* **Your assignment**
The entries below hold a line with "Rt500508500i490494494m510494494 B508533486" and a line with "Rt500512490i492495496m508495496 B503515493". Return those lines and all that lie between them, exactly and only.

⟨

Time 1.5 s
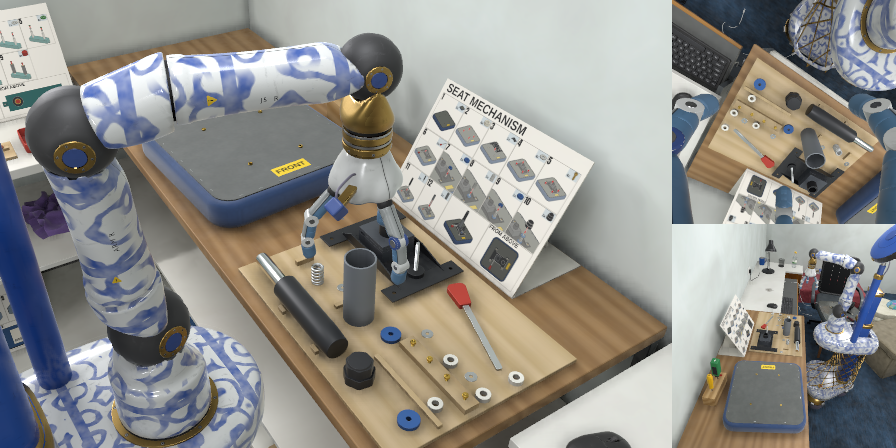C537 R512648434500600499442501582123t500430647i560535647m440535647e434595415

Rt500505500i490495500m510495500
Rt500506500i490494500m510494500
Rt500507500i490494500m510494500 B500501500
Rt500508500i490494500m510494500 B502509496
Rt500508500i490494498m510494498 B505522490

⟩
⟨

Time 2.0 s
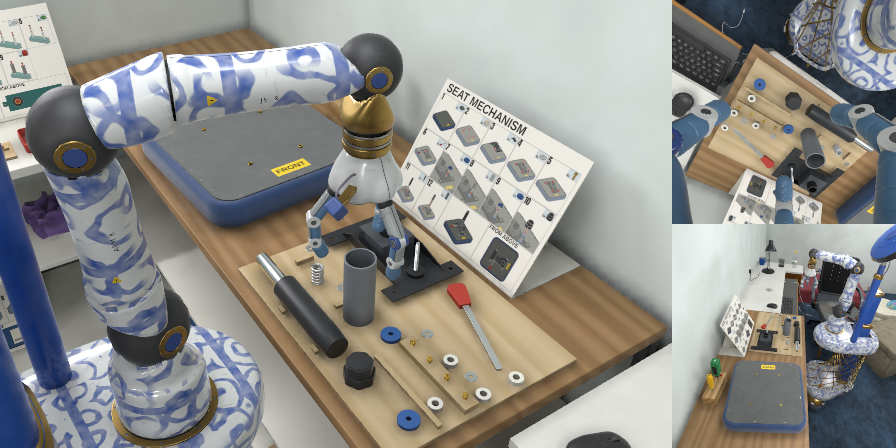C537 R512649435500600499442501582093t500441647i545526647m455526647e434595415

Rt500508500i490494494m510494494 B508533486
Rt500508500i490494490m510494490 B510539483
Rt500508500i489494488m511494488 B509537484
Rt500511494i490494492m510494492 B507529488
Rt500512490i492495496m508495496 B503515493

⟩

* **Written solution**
Rt500508500i490494494m510494494 B508533486
Rt500508500i490494490m510494490 B510539483
Rt500508500i489494488m511494488 B509537484
Rt500511494i490494492m510494492 B507529488
Rt500512490i492495496m508495496 B503515493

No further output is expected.